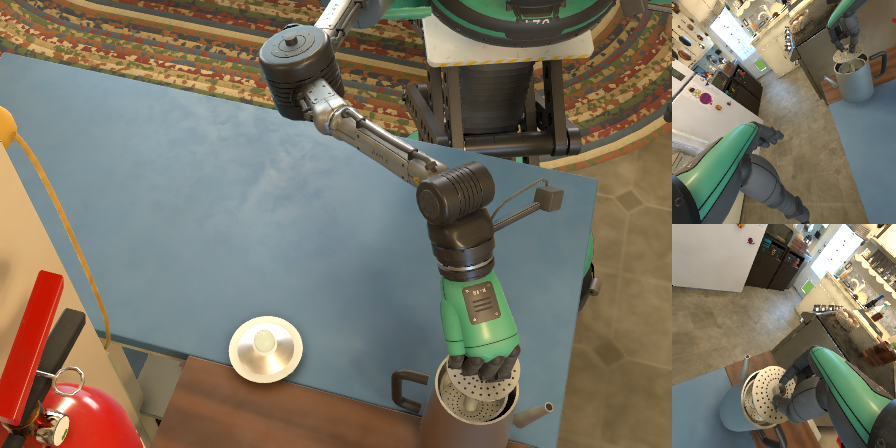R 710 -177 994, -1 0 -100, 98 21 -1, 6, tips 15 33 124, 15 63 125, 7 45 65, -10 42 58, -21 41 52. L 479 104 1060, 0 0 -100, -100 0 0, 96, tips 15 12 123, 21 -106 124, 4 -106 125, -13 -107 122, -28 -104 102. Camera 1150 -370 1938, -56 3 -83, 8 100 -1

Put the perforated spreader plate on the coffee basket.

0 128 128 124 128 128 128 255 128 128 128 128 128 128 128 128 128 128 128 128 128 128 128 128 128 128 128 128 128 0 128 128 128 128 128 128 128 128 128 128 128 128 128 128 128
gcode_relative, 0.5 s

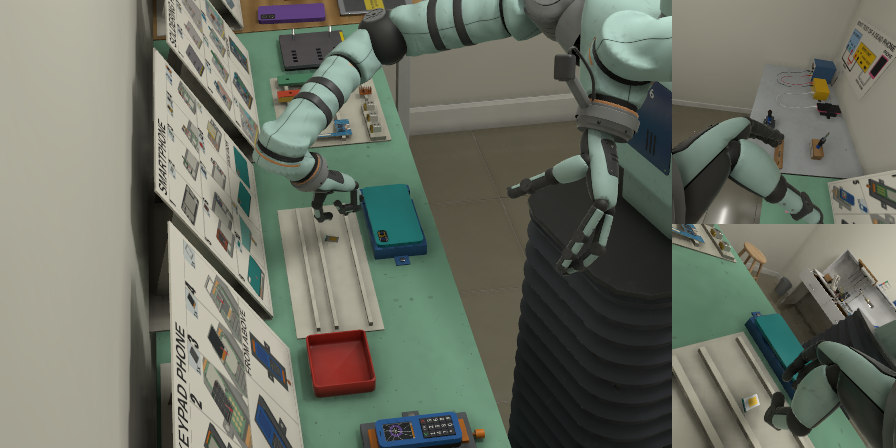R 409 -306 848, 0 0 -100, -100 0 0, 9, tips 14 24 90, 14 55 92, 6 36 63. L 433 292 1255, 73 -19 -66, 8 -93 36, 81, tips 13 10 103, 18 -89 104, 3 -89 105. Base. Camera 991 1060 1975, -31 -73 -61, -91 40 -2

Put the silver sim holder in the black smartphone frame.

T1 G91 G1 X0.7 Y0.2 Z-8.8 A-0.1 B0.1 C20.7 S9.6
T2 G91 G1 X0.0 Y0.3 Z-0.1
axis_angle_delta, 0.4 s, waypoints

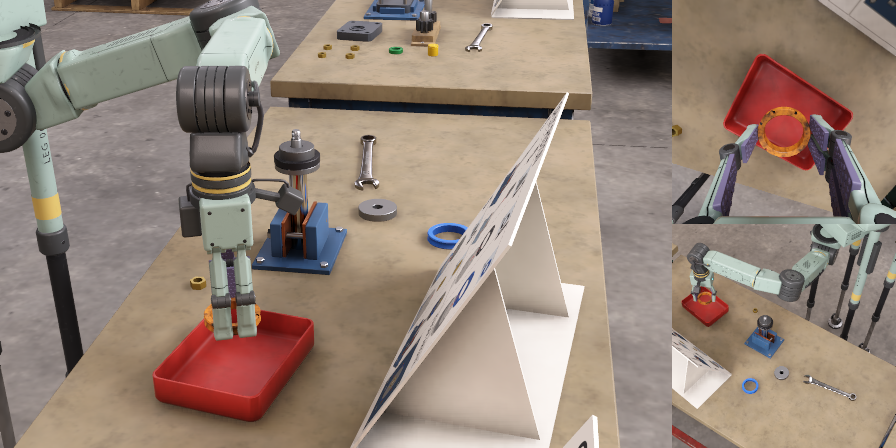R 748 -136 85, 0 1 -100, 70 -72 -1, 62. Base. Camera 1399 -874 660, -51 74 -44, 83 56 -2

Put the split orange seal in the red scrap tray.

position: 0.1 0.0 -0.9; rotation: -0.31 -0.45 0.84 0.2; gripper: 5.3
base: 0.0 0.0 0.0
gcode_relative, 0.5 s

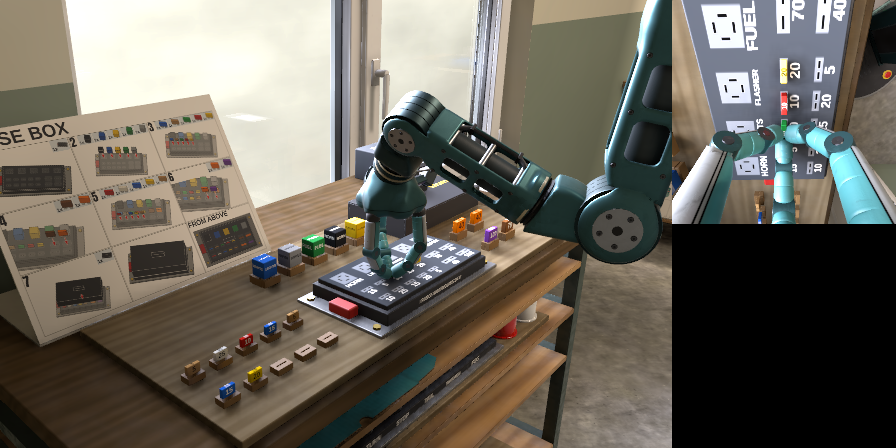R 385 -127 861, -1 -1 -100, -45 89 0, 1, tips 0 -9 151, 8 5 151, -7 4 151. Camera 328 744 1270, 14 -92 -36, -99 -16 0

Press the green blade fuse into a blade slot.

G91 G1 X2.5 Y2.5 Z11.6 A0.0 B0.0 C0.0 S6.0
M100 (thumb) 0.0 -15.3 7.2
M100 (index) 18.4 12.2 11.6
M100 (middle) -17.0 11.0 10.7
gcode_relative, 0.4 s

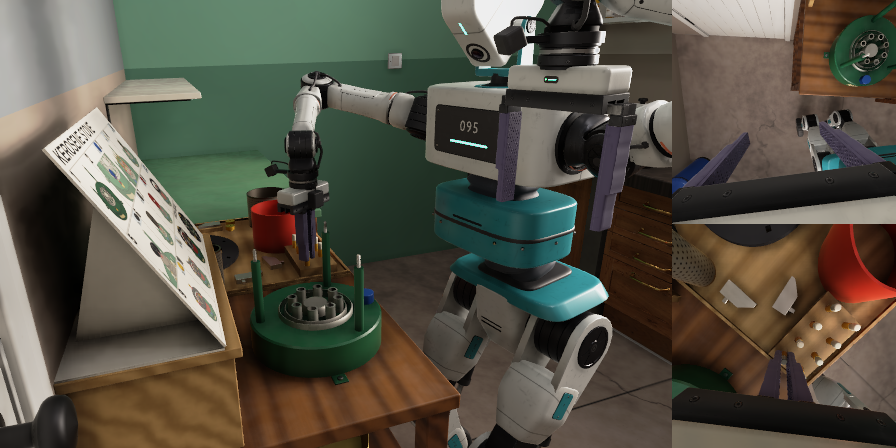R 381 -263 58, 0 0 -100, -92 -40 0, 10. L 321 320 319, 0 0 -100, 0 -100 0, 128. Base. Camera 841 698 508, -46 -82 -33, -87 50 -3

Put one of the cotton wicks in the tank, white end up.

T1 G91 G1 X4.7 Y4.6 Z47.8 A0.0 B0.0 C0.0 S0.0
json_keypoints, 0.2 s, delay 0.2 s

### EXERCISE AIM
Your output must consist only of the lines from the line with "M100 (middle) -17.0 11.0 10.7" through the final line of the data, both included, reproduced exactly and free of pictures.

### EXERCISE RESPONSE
M100 (middle) -17.0 11.0 10.7
gcode_relative, 0.4 s

R 381 -263 58, 0 0 -100, -92 -40 0, 10. L 321 320 319, 0 0 -100, 0 -100 0, 128. Base. Camera 841 698 508, -46 -82 -33, -87 50 -3

Put one of the cotton wicks in the tank, white end up.

T1 G91 G1 X4.7 Y4.6 Z47.8 A0.0 B0.0 C0.0 S0.0
json_keypoints, 0.2 s, delay 0.2 s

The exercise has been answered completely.